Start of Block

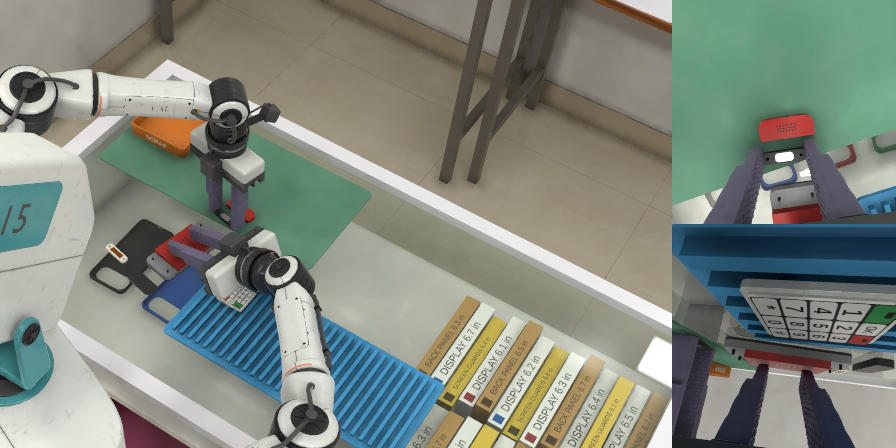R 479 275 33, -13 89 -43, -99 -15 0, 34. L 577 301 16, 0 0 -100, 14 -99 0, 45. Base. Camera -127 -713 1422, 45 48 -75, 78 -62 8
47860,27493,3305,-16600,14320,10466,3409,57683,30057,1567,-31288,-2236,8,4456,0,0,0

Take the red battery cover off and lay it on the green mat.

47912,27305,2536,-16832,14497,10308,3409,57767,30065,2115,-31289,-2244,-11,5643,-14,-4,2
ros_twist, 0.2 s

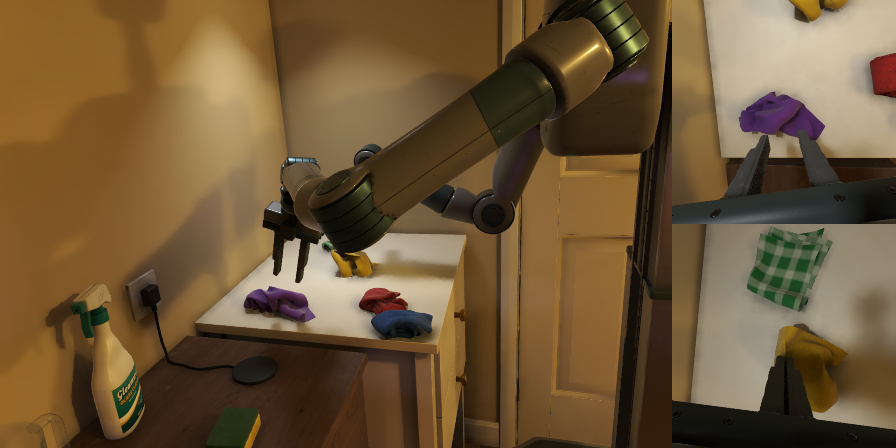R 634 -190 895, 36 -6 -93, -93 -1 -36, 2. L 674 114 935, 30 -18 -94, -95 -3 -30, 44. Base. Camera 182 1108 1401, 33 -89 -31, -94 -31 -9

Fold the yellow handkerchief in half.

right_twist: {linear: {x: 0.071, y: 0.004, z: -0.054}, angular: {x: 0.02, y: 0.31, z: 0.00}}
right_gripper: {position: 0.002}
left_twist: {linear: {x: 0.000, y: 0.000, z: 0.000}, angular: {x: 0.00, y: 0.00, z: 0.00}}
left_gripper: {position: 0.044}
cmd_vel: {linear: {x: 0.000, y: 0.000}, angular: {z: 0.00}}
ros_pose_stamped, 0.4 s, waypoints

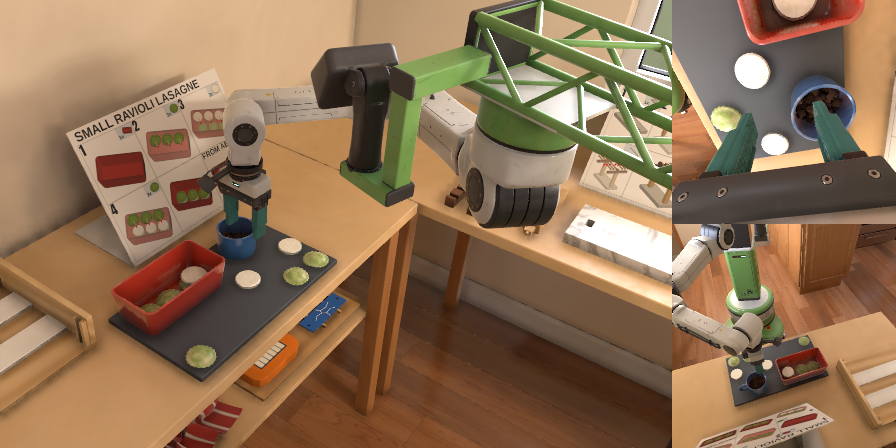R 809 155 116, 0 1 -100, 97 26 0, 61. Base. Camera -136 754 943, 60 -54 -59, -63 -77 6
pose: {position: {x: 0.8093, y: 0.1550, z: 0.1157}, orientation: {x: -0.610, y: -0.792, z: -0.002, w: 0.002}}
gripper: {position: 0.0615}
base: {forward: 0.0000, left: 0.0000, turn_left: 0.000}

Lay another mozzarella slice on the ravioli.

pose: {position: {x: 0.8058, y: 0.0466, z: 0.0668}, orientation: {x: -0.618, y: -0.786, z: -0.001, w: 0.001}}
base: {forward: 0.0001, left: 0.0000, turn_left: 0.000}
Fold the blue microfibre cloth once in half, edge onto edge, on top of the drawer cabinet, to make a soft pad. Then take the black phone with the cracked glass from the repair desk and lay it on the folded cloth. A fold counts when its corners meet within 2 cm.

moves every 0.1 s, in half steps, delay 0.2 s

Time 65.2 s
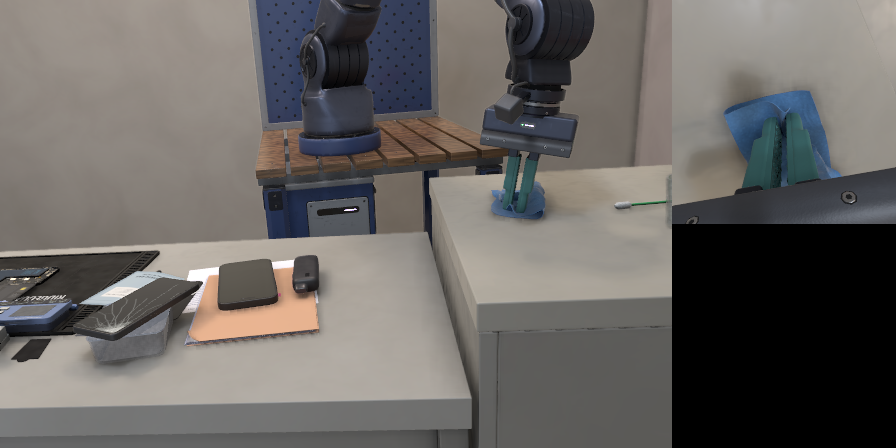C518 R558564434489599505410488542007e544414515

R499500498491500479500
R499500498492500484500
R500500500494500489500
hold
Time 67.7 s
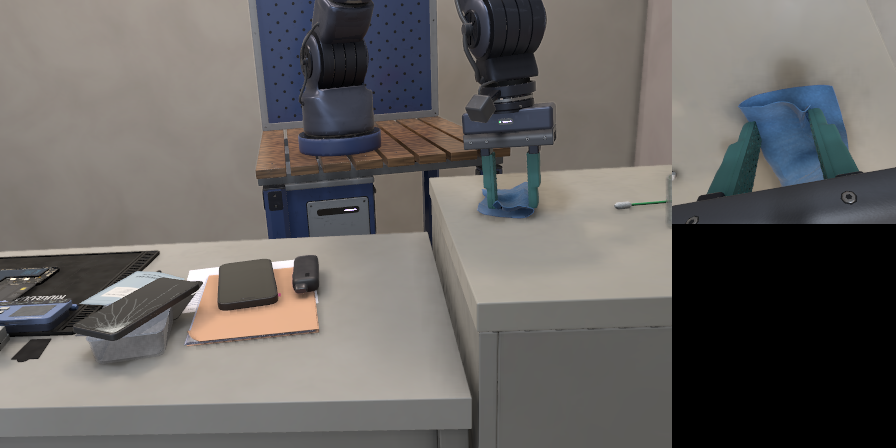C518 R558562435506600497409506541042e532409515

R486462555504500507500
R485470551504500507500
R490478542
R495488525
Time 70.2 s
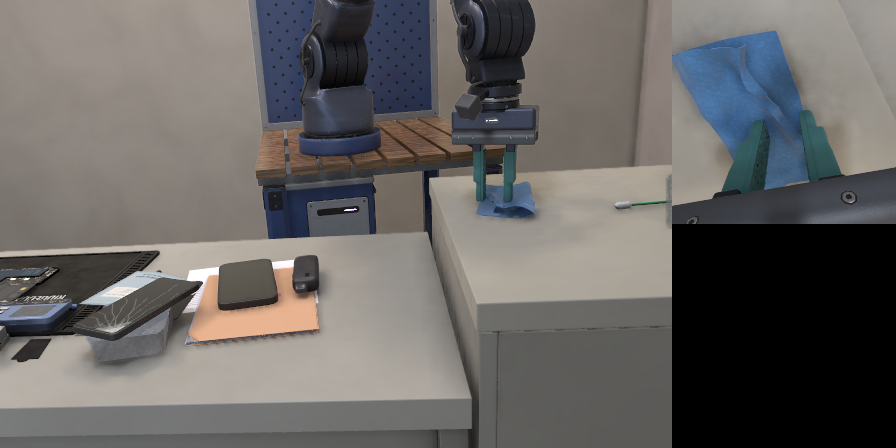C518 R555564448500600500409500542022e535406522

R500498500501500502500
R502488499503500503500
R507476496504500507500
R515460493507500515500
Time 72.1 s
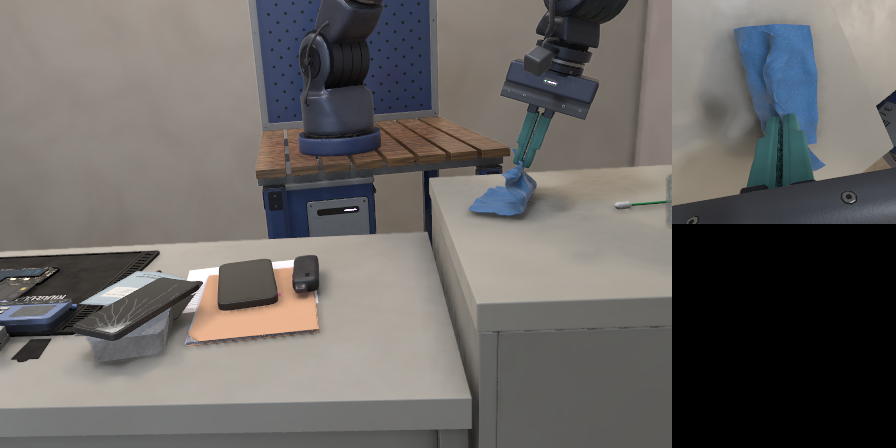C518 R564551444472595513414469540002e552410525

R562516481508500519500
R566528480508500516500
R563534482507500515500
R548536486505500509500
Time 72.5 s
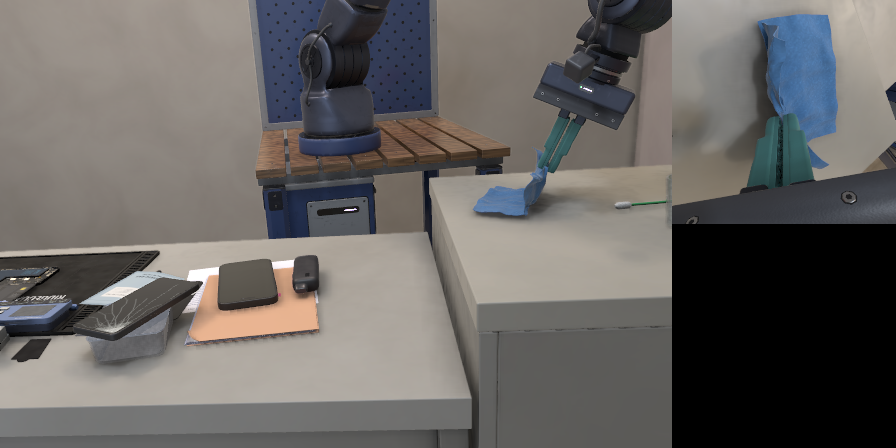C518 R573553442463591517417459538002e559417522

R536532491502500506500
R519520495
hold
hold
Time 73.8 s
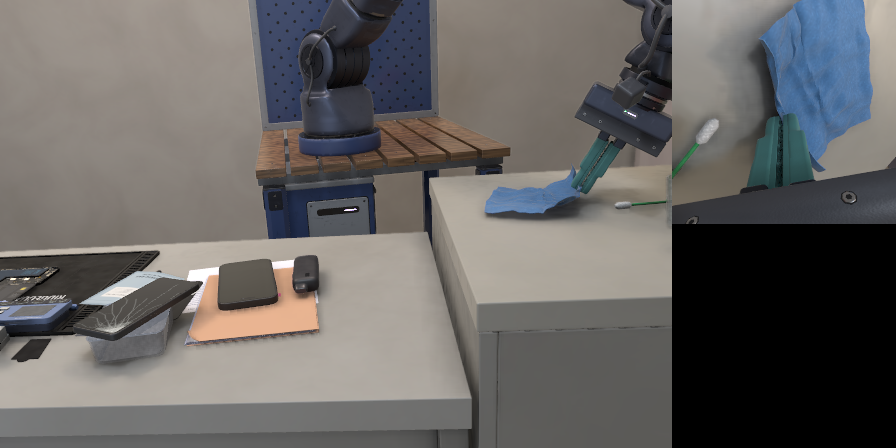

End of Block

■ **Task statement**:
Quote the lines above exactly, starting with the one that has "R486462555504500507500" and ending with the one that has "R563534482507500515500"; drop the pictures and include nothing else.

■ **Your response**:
R486462555504500507500
R485470551504500507500
R490478542
R495488525
Time 70.2 s
C518 R555564448500600500409500542022e535406522

R500498500501500502500
R502488499503500503500
R507476496504500507500
R515460493507500515500
Time 72.1 s
C518 R564551444472595513414469540002e552410525

R562516481508500519500
R566528480508500516500
R563534482507500515500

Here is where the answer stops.